Abbreviations: Il-1β: interleukin-1 beta; Il-8: interleukin 8; Tnf-α: tumor necrosis factor α; Tgf-β: transforming growth factor β.

Fig 1

Illustration of the relationships between the level of dietary corn gluten meal supplementation (%) and (A) the specific growth rate (SGR; % per day), (B) feed efficiency ratio, (C) apparent digestibility coefficients of dry matter (%), (D) apparent digestibility coefficients of protein (%), (E) maltase activity (U/mg protein), (F) alkaline phosphatase activity (U/mg protein), (G) leucine aminopeptidase (U/mg protein), (H) mucosal folds height in DI (score), (I) lamina propria cellular infiltration in DI (score), (J) submucosa cellular infiltration in DI (score), (K) mean normalized expression of The curves illustrate the regression that fits the results best according to the regressions shown in Table 3. DI: distal intestine.

Effect of corn gluten meal on the brush-border membrane enzyme activities in turbot

The data of the enzymatic activities of MAL, AKP, and LAP presented as specific activities are shown in Table 3, S1 Table and Fig 1E–1G. The increase in the dietary CGM levels significantly decreased the specific activities of all the three tested brush-border membrane enzymes. The relationship followed a second-degree function in MAL and AKP activities and a first-degree function in LAP activity.

Effect of corn gluten meal on the light microscopic structure of the distal intestine in turbot

The inclusion level of corn gluten meal affected all characteristics assessed and induced alterations typical for mucosal inflammation (Fig 2). The severity increased with rise in the level of CGM inclusion. The inclusion of CGM decreased the height and elevated the fusion of the mucosal folds. It also increased the width and cellular (leucocyte) infiltration of the lamina propria and submucosa and reduced the numbers of supra-nuclear absorptive vacuoles in enterocytes (S1 Table). With the increase in the CGM level, the mucosal folds height followed a first-degree relationship, whereas the other characteristics followed a second-degree relationship (Table 3 and Fig 1H–1J).

Fig 2

Representative histomorphological images of hematoxylin and eosin-stained sections of the distal intestine of turbot depicting the gradual increase in the severity of the inflammatory changes with increasing corn gluten meal supplementation in turbot fed the FM (a, e, and i), CGM20 (b, f, and g), CGM30 (c, g, and k) and CGM40 (d, h, and l). (a–d) Representative images of decreased height and increased fusion of the mucosal folds with increasing corn gluten meal level (bar = 500 μm). (e–h) Representative images of the increased width and cellular (leucocyte) infiltration of the lamina propria with the increase in the corn gluten meal level and images of reduced numbers of supranuclear absorptive vacuoles in enterocytes (bar = 50 μm). (i–l) Representative images of increased width and cellular (leucocyte) infiltration of the submucosa with increasing corn gluten meal level (bar = 100 μm). FM: a basal diet; CGM20, about 20% of the corn gluten meal inclusion level to replace 33% fish meal protein in basal diet; CGM30, about 30% of the corn gluten meal inclusion level to replace 50% fish meal protein in basal diet; CGM40, about 40% of the corn gluten meal inclusion level to replace 67% fish meal protein in basal diet.

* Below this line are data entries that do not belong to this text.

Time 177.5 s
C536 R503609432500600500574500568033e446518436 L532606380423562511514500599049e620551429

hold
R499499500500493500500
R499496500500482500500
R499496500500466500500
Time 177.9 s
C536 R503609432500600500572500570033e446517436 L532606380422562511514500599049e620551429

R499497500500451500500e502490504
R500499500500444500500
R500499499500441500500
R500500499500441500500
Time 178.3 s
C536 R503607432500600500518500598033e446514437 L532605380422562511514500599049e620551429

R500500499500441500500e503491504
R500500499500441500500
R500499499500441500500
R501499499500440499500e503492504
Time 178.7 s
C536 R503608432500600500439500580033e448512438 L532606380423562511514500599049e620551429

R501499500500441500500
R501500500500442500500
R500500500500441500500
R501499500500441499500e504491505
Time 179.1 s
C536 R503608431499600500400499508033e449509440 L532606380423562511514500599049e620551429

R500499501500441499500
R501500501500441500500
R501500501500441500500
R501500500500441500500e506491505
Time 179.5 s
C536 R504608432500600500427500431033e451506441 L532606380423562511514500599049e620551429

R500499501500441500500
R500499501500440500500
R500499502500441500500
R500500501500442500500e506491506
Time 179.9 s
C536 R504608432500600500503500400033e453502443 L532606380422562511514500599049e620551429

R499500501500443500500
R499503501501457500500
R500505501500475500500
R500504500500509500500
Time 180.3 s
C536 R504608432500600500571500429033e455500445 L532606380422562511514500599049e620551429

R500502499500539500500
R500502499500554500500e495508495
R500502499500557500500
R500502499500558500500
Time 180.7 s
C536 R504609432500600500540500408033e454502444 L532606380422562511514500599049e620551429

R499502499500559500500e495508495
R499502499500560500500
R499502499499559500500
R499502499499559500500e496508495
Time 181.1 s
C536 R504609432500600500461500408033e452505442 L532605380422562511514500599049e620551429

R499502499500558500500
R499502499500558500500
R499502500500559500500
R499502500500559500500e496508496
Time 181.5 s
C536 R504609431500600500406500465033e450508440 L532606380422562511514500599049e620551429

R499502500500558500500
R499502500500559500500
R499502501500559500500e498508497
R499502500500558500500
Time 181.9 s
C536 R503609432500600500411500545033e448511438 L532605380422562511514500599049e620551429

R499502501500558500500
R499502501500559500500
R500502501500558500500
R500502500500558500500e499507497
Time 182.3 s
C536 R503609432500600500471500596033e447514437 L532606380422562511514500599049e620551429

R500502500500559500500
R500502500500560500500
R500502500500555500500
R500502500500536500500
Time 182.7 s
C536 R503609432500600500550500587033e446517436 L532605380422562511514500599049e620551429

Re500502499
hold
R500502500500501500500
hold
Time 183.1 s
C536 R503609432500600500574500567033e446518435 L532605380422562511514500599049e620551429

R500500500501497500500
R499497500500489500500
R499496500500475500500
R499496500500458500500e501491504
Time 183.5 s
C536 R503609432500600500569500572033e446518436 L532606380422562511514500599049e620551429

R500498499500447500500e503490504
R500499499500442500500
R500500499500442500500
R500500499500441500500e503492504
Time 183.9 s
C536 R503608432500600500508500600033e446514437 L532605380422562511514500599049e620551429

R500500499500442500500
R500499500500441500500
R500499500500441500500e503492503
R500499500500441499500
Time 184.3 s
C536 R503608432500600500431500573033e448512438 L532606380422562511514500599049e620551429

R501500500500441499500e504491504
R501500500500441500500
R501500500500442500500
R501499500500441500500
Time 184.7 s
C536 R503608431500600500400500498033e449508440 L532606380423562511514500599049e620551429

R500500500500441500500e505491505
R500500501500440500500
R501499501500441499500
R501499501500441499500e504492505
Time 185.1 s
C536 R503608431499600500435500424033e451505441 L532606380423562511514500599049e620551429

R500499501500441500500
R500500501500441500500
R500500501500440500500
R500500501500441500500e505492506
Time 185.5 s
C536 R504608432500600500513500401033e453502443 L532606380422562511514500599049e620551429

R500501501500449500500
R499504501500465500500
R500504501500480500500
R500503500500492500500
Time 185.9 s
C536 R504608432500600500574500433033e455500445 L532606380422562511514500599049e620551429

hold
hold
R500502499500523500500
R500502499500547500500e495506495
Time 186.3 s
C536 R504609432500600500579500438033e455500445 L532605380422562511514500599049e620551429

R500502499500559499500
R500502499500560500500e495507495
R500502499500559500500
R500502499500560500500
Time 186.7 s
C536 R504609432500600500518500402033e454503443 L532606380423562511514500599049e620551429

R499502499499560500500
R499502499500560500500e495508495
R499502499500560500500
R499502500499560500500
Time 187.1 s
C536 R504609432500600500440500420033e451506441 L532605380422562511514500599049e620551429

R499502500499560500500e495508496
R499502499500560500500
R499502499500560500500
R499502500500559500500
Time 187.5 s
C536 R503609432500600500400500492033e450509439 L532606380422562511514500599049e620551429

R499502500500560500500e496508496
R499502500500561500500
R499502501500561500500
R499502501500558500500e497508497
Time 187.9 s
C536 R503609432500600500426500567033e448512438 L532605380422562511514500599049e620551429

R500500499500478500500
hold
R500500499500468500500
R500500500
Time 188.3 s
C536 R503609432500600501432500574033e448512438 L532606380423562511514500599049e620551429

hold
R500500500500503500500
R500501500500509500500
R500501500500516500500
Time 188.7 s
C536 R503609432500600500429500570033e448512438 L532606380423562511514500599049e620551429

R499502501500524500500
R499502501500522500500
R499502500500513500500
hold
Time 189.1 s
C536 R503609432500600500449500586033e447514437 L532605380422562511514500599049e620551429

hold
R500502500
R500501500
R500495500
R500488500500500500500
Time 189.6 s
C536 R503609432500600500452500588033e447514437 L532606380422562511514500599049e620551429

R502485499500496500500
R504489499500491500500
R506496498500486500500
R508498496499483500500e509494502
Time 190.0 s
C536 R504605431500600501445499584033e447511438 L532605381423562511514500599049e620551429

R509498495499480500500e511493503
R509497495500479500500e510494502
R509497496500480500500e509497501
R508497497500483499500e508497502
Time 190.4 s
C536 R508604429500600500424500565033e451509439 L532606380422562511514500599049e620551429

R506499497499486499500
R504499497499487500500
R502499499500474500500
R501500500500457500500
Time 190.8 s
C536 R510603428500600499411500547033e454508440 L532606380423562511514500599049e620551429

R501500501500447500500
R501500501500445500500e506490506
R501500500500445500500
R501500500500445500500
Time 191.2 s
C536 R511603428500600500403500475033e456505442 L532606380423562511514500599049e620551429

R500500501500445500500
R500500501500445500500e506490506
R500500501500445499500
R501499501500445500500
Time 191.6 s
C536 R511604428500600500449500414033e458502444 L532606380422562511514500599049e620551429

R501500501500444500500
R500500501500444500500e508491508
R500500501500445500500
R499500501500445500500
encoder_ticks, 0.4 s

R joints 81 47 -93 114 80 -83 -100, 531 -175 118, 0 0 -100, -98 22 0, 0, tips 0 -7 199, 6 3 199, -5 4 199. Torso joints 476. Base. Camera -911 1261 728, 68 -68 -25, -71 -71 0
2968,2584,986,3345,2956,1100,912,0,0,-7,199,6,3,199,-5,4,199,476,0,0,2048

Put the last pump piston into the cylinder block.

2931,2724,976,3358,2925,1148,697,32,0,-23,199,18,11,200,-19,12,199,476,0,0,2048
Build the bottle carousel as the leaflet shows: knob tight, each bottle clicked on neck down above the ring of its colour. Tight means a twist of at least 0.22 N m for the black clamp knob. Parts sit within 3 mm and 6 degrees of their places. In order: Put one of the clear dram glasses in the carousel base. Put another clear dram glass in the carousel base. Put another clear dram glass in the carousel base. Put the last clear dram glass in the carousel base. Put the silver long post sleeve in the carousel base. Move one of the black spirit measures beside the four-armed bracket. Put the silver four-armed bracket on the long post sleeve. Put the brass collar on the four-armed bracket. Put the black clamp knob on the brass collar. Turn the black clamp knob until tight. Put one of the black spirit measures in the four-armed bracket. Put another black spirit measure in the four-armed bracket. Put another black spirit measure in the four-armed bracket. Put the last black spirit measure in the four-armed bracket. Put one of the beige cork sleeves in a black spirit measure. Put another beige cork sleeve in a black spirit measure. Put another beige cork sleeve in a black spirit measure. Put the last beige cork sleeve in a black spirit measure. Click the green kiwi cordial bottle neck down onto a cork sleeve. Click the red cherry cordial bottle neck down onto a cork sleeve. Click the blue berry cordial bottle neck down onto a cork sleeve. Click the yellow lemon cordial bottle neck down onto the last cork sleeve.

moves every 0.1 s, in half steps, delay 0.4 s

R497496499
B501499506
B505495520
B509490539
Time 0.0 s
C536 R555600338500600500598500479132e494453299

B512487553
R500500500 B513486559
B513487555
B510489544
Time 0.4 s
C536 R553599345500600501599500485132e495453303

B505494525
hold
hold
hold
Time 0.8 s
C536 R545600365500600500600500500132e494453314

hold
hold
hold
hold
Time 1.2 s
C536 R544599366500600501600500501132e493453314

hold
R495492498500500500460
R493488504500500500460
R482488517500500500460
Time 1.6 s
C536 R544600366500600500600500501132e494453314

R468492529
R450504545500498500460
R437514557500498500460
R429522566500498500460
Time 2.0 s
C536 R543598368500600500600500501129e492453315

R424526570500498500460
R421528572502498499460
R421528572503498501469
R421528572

Effect of corn gluten meal on the gene expression of the distal intestinal cytokines in turbot

As can be seen from the Table 3, S1 Table and Fig 1K–1M, the expression levels of Il-1β, Il-8, Tnf-α, and Tgf-β showed gradual and accelerating increases with the rise in the CGM level in the diet, fitting a second-degree relationship.

Effect of corn gluten meal on the electron microscopic structure of the distal intestine in turbot

The TEM data revealed that dietary CGM considerably changed the structure of the distal intestinal microvilli (Fig 3A and 3B). The fish fed the CGM40 diet showed significantly shorter and less dense microvilli than those fed the FM diet (Table 4). No significant difference was observed in the tight junction structure between the fish fed the FM diet and that fed the CGM40 diet (Fig 3A and 3B). The TEM analysis results showed that all 12 fish individuals fed the CGM40 diet exhibited higher infiltration of leucocytes from the submucosa to the epithelium layer than that in the fish fed the control diet (Fig 3C and 3D).

Fig 3

Electron microscopic structure of the distal intestine epithelium of turbot fed experimental diets.

(A) and (C), FM diet, a basal diet; (B) and (D), CGM40 diet, approximately 40% of the corn gluten meal inclusion level to replace 67% of the fish meal in the FM diet. In comparison to ultrastructure of figure (A), that of the samples in figure (B) had shorter and less dense microvilli. The white arrow in (A) and (B) represents apical tight junction (TJ). No significant difference was observed in TJ structure between figure (A) and figure (B). The black arrow in (C) and (D) represents the infiltrated leucocytes from the submucosa into the epithelium layer.

Table 4

Microvillar morphology of turbot fed with different experiment diets (n = 12).

	FM	CGM40	Pooled S.E.	P value
Microvilli length (μm)	2.41a	1.81b	0.05	<0.001
Microvilli density1	16.6a	11.5b	0.52	<0.001

Different letters in the same row mean significant differences (p<0.05). FM, the control diet; CGM40, about 40% of the corn gluten meal inclusion level to replace 67% fish meal in basal diet.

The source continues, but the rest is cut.